Quick hits...
I used to teach English and Comp Sci to Philadelphia area HS students and I have to say that the No Child Left Behind program isn't just a car wreck...its sinking this country's education system faster than that iceberg sunk the Titanic - consider the following:
* When I was in a senior HS in the 80's, long before No Child, I went through my classes, learned what I was being taught, and then found, the next year in college, that I had already learned in my senior year much of what the college wanted me to in my freshman year there. If my teachers were forced to teach to a standardized test, which is what is happening in school districts all across the USA right now, I wouldn't have been anywhere near as prepared to face college life as I was.
*Currently teachers in many HS's across the nation are teaching almost solely from handouts in order to prepare their students for the standardized tests that the students will be facing.
* The model that the government used when designing No Child is that of communism - the same model used by the Soviet Union from the 1940's to the 1980's...the FAILED MODEL the Soviets used.
* Many teachers are afraid to use "teachable moments" from outside the classroom, because they feel that the students might fall behind in their test preparation.
* and my favorite - If a school has too large a percentage of its student population fail the state testing, the school will either lose federal funding, or won't qualify for it. The schools most likely to miss out, due to academic issues, are the inner city schools that most need the funding (possibly the worst logic I've ever seen - picture Bush in his Texas drawl, "Well, if ya show us ya don't need the extra help, then we'll be happy ta help ya out.")
I'm amazed by these studies that are released that "identify the problems" in education in the inner cities - too often, I feel like I'm reading a detailing of one of the symptoms, and some stopgap solution for it. I worked with these students for half a decade, and let me tell ya, it starts in the home...

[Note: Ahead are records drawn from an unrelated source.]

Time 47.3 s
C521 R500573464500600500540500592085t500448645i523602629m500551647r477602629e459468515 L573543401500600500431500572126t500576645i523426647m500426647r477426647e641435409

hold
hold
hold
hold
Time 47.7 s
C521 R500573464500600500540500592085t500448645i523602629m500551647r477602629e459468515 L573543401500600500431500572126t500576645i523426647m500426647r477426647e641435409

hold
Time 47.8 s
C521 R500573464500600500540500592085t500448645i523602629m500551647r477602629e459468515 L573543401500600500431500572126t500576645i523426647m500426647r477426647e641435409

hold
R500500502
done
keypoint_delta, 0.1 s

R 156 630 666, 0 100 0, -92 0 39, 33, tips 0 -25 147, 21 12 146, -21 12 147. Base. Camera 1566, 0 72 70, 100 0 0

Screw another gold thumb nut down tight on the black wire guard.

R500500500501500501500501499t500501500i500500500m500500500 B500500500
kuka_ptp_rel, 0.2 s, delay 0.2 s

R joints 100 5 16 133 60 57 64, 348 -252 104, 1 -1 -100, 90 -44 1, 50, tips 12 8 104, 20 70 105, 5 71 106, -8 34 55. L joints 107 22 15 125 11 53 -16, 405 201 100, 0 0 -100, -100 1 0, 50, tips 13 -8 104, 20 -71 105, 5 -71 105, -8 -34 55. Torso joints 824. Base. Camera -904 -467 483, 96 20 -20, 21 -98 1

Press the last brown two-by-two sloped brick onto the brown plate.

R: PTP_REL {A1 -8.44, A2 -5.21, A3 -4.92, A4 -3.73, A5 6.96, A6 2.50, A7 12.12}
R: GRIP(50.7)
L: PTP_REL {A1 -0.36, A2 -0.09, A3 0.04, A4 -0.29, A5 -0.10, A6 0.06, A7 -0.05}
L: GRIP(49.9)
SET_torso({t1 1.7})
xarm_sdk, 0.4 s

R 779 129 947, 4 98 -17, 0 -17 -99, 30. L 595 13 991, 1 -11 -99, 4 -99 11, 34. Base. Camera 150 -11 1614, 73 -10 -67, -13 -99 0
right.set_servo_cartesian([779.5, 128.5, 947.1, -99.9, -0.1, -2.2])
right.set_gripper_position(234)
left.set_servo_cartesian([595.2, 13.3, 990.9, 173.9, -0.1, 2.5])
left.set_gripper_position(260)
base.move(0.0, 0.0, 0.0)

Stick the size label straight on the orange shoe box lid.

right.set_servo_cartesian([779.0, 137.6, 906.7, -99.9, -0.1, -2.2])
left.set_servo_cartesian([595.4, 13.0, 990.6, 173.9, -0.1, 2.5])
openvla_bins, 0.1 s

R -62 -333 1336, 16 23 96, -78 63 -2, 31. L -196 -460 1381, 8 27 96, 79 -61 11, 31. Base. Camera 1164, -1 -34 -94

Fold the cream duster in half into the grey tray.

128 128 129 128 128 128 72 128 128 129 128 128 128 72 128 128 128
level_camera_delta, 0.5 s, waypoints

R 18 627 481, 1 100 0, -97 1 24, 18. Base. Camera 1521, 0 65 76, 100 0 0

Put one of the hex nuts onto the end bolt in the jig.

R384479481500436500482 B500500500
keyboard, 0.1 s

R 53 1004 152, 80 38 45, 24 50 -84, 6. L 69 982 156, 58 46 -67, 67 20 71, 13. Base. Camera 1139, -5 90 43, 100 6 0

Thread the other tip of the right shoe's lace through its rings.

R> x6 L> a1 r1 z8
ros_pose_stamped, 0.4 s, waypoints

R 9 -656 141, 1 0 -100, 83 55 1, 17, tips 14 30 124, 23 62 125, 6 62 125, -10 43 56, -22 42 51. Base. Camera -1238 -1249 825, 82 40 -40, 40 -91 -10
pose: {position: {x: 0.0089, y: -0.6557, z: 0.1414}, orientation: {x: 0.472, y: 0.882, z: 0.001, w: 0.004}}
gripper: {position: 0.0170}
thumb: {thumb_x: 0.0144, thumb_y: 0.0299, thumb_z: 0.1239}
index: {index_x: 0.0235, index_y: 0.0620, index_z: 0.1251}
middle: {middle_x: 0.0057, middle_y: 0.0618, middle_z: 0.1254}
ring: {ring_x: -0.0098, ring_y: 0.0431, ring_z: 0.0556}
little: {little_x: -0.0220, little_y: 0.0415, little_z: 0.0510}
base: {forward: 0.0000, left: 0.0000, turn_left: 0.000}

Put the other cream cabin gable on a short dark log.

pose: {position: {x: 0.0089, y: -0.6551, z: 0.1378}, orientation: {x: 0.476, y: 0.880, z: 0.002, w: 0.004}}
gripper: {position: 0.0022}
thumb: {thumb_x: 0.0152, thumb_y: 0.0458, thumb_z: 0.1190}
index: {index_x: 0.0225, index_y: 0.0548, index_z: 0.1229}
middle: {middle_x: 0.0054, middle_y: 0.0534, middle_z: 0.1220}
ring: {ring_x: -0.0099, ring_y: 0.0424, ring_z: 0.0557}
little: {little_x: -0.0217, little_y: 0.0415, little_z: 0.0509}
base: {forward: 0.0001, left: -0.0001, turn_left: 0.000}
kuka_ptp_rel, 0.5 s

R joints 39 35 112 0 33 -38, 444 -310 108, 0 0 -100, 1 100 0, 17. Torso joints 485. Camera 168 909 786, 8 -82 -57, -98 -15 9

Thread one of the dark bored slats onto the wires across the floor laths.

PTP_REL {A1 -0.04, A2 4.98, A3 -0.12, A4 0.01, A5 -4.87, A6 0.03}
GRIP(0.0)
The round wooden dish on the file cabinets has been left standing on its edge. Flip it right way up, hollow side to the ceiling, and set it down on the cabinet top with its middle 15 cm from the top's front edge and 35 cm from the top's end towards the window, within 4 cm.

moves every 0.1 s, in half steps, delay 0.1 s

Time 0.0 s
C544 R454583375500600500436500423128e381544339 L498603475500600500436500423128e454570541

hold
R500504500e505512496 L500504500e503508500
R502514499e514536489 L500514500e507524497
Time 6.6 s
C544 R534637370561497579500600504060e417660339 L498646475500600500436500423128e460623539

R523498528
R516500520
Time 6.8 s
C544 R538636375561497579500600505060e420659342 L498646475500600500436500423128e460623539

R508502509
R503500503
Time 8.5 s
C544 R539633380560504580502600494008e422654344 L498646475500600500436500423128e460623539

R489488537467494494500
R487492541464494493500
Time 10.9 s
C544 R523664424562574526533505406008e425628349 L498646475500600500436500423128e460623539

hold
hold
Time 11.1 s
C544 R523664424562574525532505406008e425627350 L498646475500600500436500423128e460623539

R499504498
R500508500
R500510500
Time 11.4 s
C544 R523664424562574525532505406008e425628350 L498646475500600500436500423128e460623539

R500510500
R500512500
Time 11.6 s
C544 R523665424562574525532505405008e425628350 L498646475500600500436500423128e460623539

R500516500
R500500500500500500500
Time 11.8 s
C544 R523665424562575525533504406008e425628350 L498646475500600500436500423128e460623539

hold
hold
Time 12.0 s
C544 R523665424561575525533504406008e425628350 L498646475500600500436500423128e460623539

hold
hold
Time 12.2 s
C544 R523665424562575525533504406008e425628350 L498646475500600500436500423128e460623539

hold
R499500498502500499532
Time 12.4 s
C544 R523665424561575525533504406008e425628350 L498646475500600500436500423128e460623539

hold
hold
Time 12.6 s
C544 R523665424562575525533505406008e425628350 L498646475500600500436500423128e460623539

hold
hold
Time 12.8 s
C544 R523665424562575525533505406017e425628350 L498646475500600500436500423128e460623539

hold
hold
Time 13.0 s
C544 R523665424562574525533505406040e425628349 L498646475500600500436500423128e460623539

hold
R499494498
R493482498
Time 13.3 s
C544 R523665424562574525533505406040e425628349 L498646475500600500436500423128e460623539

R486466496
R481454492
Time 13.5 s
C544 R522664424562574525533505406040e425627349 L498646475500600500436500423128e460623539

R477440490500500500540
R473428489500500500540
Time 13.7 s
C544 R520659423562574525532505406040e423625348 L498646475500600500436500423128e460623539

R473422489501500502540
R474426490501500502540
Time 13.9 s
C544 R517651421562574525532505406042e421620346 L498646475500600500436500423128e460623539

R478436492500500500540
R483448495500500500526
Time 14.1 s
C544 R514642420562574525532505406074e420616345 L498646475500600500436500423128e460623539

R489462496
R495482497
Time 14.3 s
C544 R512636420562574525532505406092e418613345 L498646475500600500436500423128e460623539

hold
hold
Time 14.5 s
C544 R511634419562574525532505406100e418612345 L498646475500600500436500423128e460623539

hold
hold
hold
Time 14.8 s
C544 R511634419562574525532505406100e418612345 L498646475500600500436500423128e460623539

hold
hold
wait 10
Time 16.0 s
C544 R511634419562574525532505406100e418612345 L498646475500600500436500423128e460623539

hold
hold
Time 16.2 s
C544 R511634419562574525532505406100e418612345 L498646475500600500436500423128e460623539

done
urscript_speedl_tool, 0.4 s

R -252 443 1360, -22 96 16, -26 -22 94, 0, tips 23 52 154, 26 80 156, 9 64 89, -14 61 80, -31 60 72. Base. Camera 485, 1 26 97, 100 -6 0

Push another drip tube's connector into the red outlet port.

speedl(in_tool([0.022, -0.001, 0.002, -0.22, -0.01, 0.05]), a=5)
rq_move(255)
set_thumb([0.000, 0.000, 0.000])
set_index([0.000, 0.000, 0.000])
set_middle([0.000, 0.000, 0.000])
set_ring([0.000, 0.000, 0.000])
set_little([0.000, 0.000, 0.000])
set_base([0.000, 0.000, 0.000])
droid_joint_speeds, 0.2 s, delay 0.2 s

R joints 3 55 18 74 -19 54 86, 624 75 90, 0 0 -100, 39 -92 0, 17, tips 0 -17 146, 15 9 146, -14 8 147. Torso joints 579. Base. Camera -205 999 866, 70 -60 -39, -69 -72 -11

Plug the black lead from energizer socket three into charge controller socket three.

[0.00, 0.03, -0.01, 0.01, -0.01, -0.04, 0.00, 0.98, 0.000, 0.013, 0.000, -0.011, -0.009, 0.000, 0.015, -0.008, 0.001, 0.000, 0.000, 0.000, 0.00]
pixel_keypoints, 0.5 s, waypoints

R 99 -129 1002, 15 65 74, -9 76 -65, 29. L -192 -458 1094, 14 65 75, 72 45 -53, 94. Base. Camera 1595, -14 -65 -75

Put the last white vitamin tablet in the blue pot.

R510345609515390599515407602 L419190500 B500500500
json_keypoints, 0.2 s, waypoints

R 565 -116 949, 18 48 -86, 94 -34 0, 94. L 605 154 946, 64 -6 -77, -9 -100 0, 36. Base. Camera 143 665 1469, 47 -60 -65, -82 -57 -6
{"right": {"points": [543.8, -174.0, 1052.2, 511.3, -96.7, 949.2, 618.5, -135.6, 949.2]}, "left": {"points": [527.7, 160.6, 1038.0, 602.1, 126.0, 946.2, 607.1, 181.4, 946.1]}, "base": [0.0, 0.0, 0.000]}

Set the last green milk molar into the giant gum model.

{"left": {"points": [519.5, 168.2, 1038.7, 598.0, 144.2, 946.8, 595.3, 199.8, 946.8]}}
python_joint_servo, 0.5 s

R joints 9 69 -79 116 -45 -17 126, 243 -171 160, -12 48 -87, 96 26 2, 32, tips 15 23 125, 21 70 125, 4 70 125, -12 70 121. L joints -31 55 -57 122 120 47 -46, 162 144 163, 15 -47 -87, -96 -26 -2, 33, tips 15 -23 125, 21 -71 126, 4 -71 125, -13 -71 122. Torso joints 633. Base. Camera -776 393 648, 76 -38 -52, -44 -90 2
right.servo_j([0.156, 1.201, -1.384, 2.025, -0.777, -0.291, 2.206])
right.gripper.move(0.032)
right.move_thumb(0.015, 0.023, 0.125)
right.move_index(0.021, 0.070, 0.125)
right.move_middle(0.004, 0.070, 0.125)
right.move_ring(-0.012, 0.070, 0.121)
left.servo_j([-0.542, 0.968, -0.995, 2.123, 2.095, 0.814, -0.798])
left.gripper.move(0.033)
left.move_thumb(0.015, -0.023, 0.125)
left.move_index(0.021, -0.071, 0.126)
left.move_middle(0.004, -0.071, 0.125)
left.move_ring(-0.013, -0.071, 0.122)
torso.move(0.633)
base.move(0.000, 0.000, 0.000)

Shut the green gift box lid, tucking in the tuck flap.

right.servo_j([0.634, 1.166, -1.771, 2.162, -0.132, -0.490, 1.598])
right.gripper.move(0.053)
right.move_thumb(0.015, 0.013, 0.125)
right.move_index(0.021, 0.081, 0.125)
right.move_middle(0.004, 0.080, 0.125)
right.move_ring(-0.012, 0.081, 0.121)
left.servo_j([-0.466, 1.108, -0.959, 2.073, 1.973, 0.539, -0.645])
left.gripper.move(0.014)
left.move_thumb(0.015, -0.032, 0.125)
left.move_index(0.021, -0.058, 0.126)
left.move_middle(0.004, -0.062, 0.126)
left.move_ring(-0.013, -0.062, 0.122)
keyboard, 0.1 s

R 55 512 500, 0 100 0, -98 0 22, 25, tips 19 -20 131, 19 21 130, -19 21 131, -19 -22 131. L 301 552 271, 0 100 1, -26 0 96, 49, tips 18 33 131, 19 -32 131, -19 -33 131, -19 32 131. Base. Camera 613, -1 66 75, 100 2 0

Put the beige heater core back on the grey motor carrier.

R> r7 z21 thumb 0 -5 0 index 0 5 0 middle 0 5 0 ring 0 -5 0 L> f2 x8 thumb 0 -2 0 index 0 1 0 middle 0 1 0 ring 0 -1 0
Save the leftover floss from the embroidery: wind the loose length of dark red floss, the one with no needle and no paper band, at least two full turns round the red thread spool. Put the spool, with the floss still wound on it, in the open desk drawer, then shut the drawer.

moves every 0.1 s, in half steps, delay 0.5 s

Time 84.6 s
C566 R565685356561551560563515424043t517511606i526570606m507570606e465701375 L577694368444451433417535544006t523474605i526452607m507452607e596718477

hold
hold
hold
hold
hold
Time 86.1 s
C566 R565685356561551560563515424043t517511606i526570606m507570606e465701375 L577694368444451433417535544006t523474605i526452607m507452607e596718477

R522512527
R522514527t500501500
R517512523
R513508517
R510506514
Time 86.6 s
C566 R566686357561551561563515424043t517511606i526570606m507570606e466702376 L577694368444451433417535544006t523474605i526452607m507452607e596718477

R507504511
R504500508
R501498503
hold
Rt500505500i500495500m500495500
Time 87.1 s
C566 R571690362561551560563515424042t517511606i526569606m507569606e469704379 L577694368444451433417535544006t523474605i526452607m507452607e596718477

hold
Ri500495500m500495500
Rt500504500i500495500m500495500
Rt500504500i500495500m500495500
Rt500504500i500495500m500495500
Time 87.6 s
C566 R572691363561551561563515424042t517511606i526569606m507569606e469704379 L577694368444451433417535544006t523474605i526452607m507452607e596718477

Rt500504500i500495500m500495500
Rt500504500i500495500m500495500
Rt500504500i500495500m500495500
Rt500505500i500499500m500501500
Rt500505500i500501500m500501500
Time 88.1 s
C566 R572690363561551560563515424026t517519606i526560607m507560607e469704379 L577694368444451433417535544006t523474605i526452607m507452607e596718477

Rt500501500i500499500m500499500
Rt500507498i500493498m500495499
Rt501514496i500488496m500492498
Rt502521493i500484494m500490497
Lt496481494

Too many times for parent-teacher nights, I would see the parents of the kids that had no problems (ie: the parents that were giving support and making sure the kids did their homework, etc.), but I almost never saw the parents of the kids that weren't doing their work. Additionally, more often than not, it was obvious that those students had no desire to be there,and they viewed school as little more than either a social function, or a place where they could make their drug connections.
Bottom line, after five years of washing student blood out of my clothes from breaking up fights, and a few years of the government saying, in essence, that I couldn't challenge my students to do better, I walked away.